“Habitualmente conviene empezar por el principio, pero en ciertos casos es mejor empezar por el final; por ejemplo, si queremos pintar un perro de verde, tal vez convenga empezar por la cola, porque con esa parte no muerde…”. Tal cual lo afirma un fugaz personaje de la novela El templo etrusco, de Juan Rodolfo Wilcock –uno de los escritores más sorprendentemente secretos de la literatura argentina–, no siempre es recomendable empezar por el comienzo. Para hablar de la relación entre la obra de Antonio Di Benedetto con el cine, que por cierto no ha sido muy prolífica, arrancar por el final, por lo inmediato, e incluso por lo inminente, parece ser la mejor opción. Tal vez lo más apropiado para comenzar este recuento sea invocar el nombre de la directora Lucrecia Martel, quien actualmente se encuentra dando los toques finales a la posproducción de su versión de Zama. Sin embargo, es necesario retroceder unos ocho años, justo después del estreno de La mujer sin cabeza (2008) –la última película de Martel estrenada hasta la fecha–, para enterarse de que en ese entonces la directora tenía otros planes. Y en ellos también es posible buscar algunas pistas de cómo pudo haber llegado Martel a la instancia de adaptar una de las novelas más prestigiosas de la literatura argentina, que es también una de las más complicadas de traducir al cine. Empecemos, entonces, por el final.
La noticia de que Martel finalmente no sería la directora de una versión de El Eternauta –novela gráfica fundacional de la historieta argentina creada por Héctor G. Oesterheld en colaboración con el dibujante Francisco Solano López– fue una sorpresa que nadie recibió con gusto. De hecho, el asunto tomó a todo el mundo desprevenido, porque había sido la propia Martel quien había confirmado su participación en no pocas entrevistas, en las que se manifestaba muy ilusionada con el proyecto. Finalmente, la película no prosperó por decisión de sus productores, quienes nunca quedaron satisfechos con el guion entregado por la directora.

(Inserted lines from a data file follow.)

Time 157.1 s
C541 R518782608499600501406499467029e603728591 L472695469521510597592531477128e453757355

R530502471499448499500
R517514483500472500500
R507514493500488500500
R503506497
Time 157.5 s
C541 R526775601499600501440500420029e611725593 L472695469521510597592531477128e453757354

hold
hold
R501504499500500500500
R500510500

En una de esas entrevistas, realizada dos días después del estreno de La mujer sin cabeza y publicada en el suplemento cultural del diario El País, de Uruguay, cuando le consultaron acerca de qué temas le gustaría que trataran sus próximas películas, una vez concluida El Eternauta, la cineasta dio algunas pistas de hacia dónde podrían estar encaminados sus próximos pasos. “De la historia argentina, miles de cosas”, respondió, e hizo una lista de temas y personajes: el malón; la zanja de Alsina; Florentino Ameghino; el perito Moreno. “El siglo XIX en la Argentina es fabuloso y en algún momento habría que encararlo, pero me parece que exige un montón de invenciones, como las que hicieron los yanquis con sus vaqueros, aunque quizás con otras ideas políticas. Hay que inventar un idioma español para esa gente… siempre pensé que si tuviera que hacer una película de época trabajaría mucho los diálogos, reinventando un español a partir de las cartas, de los documentos escritos. Que sin dudas no eran un reflejo de cómo se hablaba, pero sí me parece que hay que inventarlo”, concluía la directora.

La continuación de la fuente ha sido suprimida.